El efecto sedante de la roja

Con la que está cayendo, es muy difícil encontrar un tema de conversación sin que corras el peligro de que te acusen de ocuparte de asuntos banales. Con la que está cayendo, asuntos superfluos como la crisis económica, el Estatuto de Cataluña, el debate sobre el Estado de la Nación, la corrupción institucionalizada en el principal partido de la oposición o la parálisis del partido gobernante no hacen más que distraer de lo importante.

Ayer sólo había un partido gobernante: el que habían disputado España y Alemania en el mundial de fútbol. Después de que Puyol demostrase que el hombre puede volar como un buitre para acabar colocando su cabeza en el momento y el lugar adecuados, el pulpo a la gallega ha sido destronado por el pulpo a la catalana, un pulpo visionario, experto en corazonadas, pues para eso es un animal con tres corazones. El famoso pulpo lo venía avisando: haced como yo, pensad con el corazón, que la cabeza es la parte correosa que todo el mundo desprecia en el "pulpo a feira".

Claro que la cabeza, además de para marcar goles, sirve para pensar.

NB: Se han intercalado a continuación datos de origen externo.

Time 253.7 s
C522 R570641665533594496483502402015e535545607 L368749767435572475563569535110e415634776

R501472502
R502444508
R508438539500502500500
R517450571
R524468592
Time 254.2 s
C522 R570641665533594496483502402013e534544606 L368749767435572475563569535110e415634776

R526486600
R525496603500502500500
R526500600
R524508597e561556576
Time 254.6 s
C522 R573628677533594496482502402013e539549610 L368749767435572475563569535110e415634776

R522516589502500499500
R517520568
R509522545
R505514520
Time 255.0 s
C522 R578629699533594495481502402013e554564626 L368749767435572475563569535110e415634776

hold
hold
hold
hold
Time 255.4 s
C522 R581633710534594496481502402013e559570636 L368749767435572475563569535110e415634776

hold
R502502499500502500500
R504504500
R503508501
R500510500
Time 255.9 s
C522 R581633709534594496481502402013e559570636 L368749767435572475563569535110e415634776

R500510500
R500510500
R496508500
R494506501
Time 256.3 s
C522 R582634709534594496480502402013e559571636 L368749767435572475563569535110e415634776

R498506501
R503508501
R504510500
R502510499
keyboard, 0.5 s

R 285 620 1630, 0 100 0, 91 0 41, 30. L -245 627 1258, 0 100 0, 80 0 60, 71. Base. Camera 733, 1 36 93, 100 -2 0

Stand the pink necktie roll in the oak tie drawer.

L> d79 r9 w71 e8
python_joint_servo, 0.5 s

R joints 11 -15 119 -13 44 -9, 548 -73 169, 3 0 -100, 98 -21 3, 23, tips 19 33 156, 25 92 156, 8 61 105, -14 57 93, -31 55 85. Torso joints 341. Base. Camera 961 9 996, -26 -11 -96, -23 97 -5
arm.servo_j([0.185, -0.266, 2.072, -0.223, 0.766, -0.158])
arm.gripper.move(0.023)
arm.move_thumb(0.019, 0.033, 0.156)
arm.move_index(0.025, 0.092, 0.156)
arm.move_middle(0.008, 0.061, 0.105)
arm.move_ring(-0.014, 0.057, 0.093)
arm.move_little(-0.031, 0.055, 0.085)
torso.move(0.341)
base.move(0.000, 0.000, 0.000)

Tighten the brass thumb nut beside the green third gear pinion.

El efecto sedante del triunfo de la Roja, una "federación" de jugadores de todas las comunidades autónomas corriendo y volando al unísono hacia la misma portería, amenaza con crear problemas de identidad en la gran manifestación que se está preparando en Barcelona para protestar el sábado por las correcciones al Estatut hechas por el Tribunal Constitucional.

Queda después el día 14 de julio, con el Debate del Estado de la Nación, con media España en bañador. Del resultado del partido del domingo dependerá que sus señorías se insulten o terminen besándose.

Empiezo a adorar el fútbol.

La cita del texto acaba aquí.